Une communion avec le public
En effet, Michel Boujenah adore improviser avec le public qu’il interpelle régulièrement au cours du spectacle. Ici, une dame applaudit au mauvais moment, là il est ébloui par la chemise blanche d’une autre la comparant à une boule de discothèque, de l’autre côté, il s’amuse avec les photographes qu’il somme de déguerpir et d’arrêter de le bombarder de flashes. Bref, Il joue énormément avec les spectateurs et cela lui procure beaucoup de plaisir. Le public, conquis, rit énormément.
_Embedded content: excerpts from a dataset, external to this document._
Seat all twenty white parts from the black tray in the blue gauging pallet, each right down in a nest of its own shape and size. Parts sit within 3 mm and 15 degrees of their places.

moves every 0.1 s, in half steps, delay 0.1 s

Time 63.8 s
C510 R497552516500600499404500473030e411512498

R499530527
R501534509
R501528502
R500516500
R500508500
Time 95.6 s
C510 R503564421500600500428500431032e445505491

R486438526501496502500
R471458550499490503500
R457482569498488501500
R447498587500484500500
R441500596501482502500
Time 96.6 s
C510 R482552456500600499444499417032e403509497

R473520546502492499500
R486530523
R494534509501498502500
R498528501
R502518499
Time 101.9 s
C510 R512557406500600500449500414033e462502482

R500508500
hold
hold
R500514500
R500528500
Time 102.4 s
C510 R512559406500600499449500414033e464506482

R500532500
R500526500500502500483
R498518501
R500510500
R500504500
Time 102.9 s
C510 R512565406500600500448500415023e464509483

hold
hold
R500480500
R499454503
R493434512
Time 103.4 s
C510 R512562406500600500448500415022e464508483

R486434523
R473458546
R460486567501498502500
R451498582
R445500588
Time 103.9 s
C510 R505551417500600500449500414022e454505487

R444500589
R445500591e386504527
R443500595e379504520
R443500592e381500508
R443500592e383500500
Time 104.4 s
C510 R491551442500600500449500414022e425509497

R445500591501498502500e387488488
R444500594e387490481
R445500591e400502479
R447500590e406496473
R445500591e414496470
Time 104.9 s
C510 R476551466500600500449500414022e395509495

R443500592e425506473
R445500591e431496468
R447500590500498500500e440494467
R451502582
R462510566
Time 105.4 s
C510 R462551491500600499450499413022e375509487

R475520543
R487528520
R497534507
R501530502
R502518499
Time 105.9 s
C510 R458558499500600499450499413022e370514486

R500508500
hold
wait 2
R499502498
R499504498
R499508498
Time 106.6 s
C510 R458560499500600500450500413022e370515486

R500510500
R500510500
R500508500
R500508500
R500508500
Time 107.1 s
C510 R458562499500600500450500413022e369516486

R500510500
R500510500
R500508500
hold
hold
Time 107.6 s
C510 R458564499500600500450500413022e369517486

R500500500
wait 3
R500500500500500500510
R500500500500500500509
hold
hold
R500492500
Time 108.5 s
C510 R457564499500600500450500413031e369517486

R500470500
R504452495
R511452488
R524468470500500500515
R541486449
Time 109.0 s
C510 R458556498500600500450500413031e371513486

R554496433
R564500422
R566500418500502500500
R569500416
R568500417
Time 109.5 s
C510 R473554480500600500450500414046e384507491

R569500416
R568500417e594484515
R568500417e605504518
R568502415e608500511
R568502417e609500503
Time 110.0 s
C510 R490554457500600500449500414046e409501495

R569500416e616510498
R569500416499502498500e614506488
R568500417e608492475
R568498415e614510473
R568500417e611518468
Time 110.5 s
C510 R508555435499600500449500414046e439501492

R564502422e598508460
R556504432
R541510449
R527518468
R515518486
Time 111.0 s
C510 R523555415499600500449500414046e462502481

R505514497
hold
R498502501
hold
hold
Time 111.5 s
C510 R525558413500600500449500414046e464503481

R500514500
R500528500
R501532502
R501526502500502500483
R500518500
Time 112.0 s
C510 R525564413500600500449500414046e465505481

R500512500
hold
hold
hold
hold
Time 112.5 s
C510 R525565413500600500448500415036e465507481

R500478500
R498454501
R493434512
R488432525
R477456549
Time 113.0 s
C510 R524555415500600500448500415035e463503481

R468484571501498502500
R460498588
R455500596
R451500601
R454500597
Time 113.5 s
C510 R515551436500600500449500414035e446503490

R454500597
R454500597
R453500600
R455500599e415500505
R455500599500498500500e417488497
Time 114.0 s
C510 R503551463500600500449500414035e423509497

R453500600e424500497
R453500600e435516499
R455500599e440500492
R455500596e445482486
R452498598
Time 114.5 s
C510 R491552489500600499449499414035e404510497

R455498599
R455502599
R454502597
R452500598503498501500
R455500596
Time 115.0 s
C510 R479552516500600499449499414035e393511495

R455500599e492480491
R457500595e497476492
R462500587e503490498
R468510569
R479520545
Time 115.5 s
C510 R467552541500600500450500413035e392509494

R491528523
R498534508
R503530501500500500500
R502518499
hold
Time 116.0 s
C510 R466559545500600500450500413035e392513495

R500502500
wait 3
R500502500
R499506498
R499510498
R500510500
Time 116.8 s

Michel Boujenah est fidèle à lui-même : à la fois drôle, tendre et nostalgique. C’est ce cocktail qui a fait son succès et qui le rend aujourd’hui encore très attachant. Mais c’est également les mêmes personnages de sa première œuvre, Albert, son propre personnage où il raconte sa vie, celle de tous les juifs tunisiens immigrés en France inconsolables par ce déchirement d’avoir quitté la mère patrie, « souffrant de leur déracinement et du sentiment d'« étrangeté » lors de leur arrivée en France ».

Dans un délire aux limites de la schizophrénie, il devient ainsi un héros des temps modernes puisqu'il réinvente son passé et qu'il imagine ce qu'il n'a jamais vécu et qu’il aurait aimé vivre. Un savant mélange entre réalité et fiction où l’impossible devient possible avec cette fraîcheur d’enfant éternel qui a toujours caractérisé Michel Boujenah. Un moment complice, riche de chaleur, de générosité, d’émotions et de rires, d’hilarité même.